Leach's Storm-PetrelOceanodroma leucorhoa (Vieillot)
Status Common in summer. Breeds. Our breeding birds arrive off Nova Scotia in early April and remain until early November, and there may be later stragglers. The earliest sighting was off Cape Sable on 6 April 1972; the earliest reported arrival at a colony, on Pearl Island, Lunenburg County, was 11 April 1938 (M.B. Pearl). However, dead birds found in oil from the tanker Arrow on Sable Island on 1 March 1973 (Brown et al. 1973) must have been alive somewhere in the region.
Fairly large numbers occur locally about the many coastal islands where they breed but are seldom seen because of the bird's nocturnal habits. Daylight hours are spent in nest burrows or at sea in search of food. However, in the gray dawn of 8 November 1913 a dozen or more were found near the mouth of the Cornwallis River, where it enters Minas Basin. They seemed to be asleep among the sedges at the edge of the tidal waters and several were caught by hand. Another unusual exception was a large flock feeding in broad daylight on 15 July 1969 at the windward (northwest) side of the Canso Causeway. Charles R.K. Allen writes: "Water dotted with them as far as the eye could see must have been several hundred at least. Many groups and singles flying low across the Causeway." Late sightings are usually of birds driven inshore or inland by winter storms. The latest definite record was the bird found at Port Philip, Cumberland County, on 29 December 1964 (A. Schurman), which was much emaciated and died the next day. However, it is likely that a flock of storm-petrels observed off Sable Island on 3 January 1966 (C. and N. Bell) were of this species.
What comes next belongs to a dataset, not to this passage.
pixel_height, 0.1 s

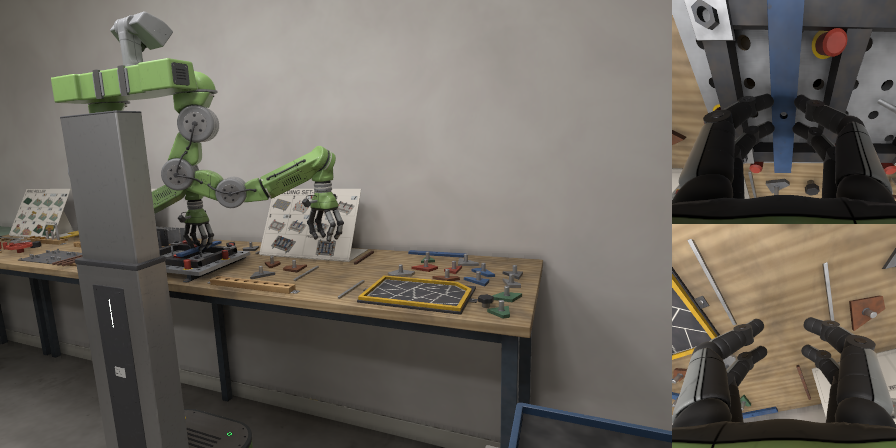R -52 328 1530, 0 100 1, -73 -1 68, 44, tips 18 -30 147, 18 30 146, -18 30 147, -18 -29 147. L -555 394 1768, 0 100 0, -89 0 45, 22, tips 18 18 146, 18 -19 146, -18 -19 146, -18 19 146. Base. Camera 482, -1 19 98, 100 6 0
Description Length: 20-23 cm. All plumages: A blackish brown bird with a small white rump patch that extends only a little way onto the flanks; dark gray wing coverts; forked tail; bill, legs and feet black.
Breeding Nest: Bare earth at the end of a horizontal burrow up to 1 m long. Leach's Storm-Petrels nest in colonies; most are on coastal islands, but a small colony near Louisbourg in 1954 was located on a peninsula. Egg: 1; creamy white, with a faint wreath of lavender around the larger end. The incubation is surprisingly long, 40-50 days, and is performed by both parents. On 8 June 1907 Harold F. Tufts examined two burrows on Seal Island, and found two adults but no eggs. My earliest date for a fresh egg is 12 June 1937 at Indian Island, Lunenburg County. Other egg dates are: 17 June 1944, several fresh sets; 17 July 1930, of three eggs examined, two were fresh; 28 September 1934, several burrows examined, all contained young.
Range Most of the North Atlantic population breeds in eastern Newfoundland. Its range extends from Massachusetts to southeastern Labrador, and small colonies exist in Iceland, the Faeroes, Scotland and Norway. It also breeds in the North Pacific. It winters at sea, probably in the tropics.
Remarks The forked tail and black (not yellow) webs to the feet are often cited as field marks that separate Leach's Storm-Petrel from Wilson's Storm-Petrel, but these are of little use at sea. However, the long, almost tern-like wings of Leach's Storm-Petrel and its erratic, bounding flight are distinctive.
Storm-petrels, better known to many as "Mother Carey's chickens" or "careys," were sometimes disliked by the keepers of island lighthouses, who were often wholly dependent on rain water for domestic use. They stored the water in hogsheads placed to catch it as it ran off the roofs of their buildings. The petrels, flying about in numbers at night, dropped excrement on the roofs, which seriously contaminated the water. To remedy this situation, house cats were turned loose to kill large numbers of the defenceless birds at night about the entrances to their burrows. Fortunately for the birds, most of these islands are now automated and no longer occupied by lightkeeping personnel.